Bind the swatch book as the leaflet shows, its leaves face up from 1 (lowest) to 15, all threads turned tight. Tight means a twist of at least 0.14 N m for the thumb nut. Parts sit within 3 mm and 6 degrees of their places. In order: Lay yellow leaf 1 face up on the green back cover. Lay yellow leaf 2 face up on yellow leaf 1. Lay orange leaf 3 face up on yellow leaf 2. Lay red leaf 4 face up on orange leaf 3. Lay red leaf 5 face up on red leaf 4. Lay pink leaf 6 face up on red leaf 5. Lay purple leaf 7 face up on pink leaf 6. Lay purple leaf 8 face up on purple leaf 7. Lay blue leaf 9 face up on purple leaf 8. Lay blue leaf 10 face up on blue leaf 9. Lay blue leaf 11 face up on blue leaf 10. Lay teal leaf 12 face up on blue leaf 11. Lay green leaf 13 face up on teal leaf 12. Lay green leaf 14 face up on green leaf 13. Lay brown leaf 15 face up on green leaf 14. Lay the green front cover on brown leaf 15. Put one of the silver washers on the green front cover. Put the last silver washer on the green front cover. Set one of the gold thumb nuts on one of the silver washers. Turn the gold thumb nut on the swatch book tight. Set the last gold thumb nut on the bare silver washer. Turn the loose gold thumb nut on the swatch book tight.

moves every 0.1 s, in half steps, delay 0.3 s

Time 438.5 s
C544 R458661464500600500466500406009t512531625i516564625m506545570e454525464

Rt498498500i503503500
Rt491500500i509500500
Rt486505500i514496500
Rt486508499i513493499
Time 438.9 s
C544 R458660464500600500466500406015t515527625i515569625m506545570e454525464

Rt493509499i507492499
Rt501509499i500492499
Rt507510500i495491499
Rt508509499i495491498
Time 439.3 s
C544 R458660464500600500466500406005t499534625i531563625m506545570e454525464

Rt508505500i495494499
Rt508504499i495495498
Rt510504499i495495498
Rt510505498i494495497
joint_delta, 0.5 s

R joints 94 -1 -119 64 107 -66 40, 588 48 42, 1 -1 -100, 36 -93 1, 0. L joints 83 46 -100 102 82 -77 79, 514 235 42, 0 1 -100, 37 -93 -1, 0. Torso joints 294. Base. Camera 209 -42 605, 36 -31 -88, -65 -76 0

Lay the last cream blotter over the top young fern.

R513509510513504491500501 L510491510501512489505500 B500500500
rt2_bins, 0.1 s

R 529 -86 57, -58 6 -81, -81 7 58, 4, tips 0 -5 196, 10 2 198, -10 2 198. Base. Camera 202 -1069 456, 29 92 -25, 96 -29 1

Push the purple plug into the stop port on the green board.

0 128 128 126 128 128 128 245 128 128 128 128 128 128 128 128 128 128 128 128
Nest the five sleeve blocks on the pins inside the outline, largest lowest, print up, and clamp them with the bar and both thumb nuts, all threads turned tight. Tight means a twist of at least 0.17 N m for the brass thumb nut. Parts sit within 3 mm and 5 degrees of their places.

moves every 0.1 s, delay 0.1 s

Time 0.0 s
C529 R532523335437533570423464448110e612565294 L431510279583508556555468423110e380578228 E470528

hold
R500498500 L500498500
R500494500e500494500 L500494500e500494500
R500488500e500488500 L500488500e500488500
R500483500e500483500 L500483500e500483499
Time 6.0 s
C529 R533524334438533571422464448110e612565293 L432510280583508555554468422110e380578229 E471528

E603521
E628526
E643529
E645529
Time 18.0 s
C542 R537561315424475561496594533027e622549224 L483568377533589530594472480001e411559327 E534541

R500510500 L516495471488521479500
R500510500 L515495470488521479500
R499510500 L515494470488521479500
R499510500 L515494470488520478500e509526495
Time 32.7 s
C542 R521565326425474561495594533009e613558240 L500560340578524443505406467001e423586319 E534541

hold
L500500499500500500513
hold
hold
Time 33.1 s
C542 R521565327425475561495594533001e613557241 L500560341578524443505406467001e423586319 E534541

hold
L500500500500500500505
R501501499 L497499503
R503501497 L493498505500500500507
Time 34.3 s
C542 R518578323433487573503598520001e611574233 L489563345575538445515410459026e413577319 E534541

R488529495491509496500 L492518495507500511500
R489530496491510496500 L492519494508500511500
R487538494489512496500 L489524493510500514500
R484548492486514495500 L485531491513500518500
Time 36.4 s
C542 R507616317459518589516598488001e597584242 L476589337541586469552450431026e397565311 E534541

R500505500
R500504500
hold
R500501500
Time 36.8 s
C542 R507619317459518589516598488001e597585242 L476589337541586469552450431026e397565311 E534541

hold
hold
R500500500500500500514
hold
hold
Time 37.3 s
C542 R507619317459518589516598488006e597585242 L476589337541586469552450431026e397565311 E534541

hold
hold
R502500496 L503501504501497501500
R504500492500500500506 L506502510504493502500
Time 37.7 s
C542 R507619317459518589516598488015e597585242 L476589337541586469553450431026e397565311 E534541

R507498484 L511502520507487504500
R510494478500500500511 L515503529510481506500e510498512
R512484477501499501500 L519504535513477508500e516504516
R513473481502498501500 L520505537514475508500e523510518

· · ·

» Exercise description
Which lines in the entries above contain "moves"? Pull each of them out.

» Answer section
moves every 0.1 s, in half steps, delay 0.3 s
moves every 0.1 s, delay 0.1 s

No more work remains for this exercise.